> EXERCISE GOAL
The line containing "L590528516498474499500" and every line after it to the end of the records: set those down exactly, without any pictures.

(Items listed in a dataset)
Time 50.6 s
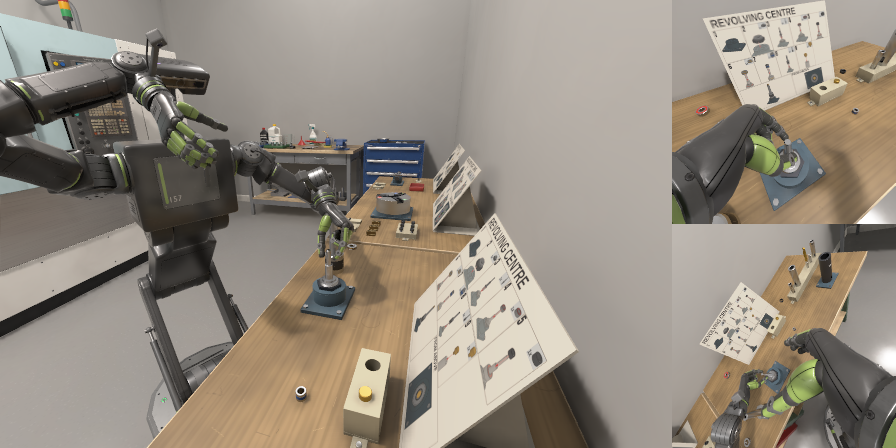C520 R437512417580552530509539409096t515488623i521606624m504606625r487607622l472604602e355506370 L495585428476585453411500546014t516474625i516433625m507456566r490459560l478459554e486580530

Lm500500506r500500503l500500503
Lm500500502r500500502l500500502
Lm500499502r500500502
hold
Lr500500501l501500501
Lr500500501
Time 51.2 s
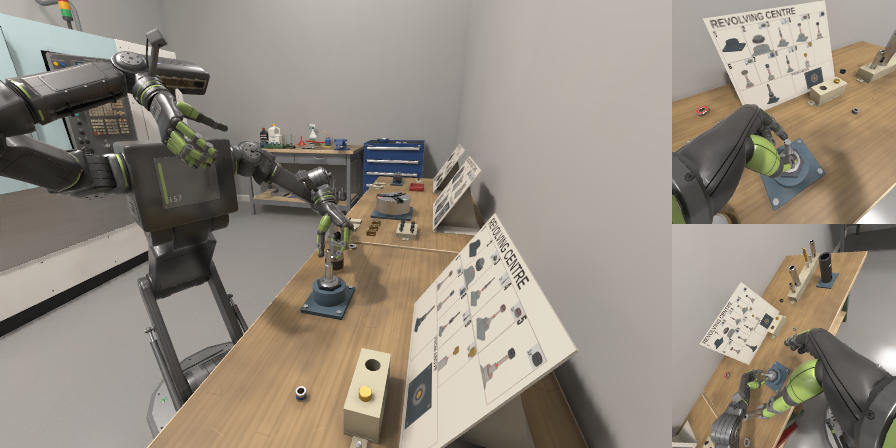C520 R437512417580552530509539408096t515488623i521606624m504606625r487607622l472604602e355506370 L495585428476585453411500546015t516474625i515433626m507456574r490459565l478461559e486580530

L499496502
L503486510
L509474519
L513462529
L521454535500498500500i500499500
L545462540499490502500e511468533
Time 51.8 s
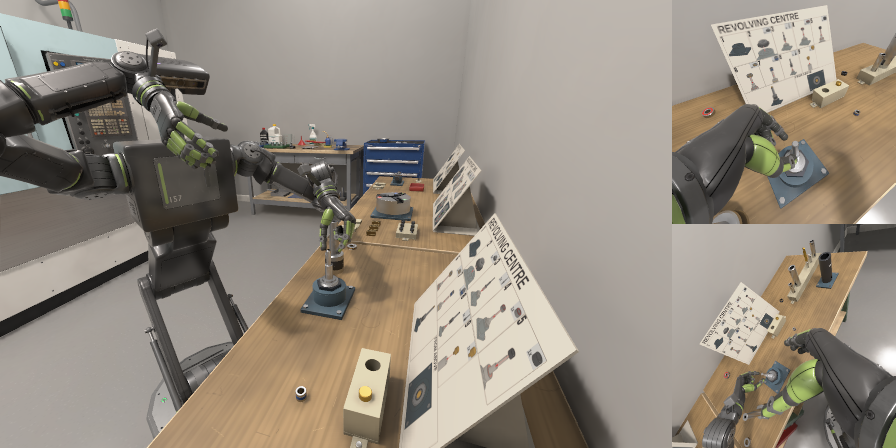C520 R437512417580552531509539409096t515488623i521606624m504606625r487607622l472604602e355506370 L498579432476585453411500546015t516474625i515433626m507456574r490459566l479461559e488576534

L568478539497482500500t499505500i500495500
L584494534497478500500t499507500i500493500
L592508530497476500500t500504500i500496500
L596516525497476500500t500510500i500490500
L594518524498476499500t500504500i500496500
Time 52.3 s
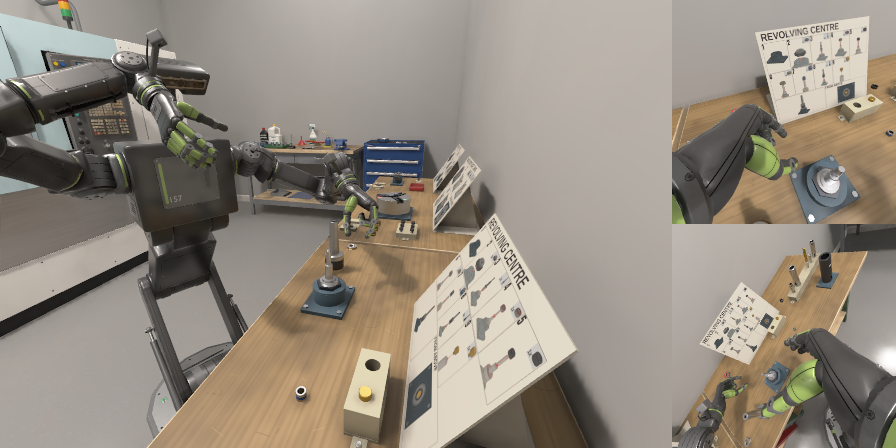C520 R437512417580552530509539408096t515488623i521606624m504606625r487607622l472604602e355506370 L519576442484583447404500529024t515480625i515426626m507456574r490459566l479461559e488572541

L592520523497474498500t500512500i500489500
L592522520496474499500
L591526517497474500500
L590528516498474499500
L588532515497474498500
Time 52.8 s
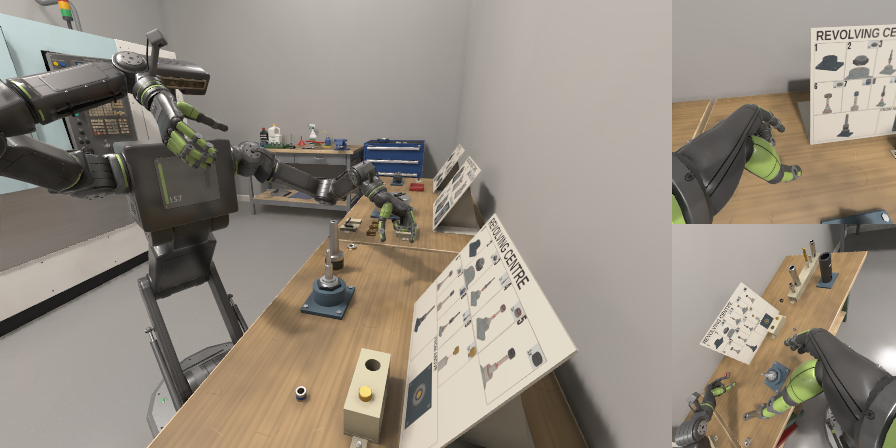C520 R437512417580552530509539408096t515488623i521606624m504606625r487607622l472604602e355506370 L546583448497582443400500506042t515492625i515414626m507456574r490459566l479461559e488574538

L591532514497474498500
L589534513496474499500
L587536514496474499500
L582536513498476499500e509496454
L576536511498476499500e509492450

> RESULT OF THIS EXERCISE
L590528516498474499500
L588532515497474498500
Time 52.8 s
C520 R437512417580552530509539408096t515488623i521606624m504606625r487607622l472604602e355506370 L546583448497582443400500506042t515492625i515414626m507456574r490459566l479461559e488574538

L591532514497474498500
L589534513496474499500
L587536514496474499500
L582536513498476499500e509496454
L576536511498476499500e509492450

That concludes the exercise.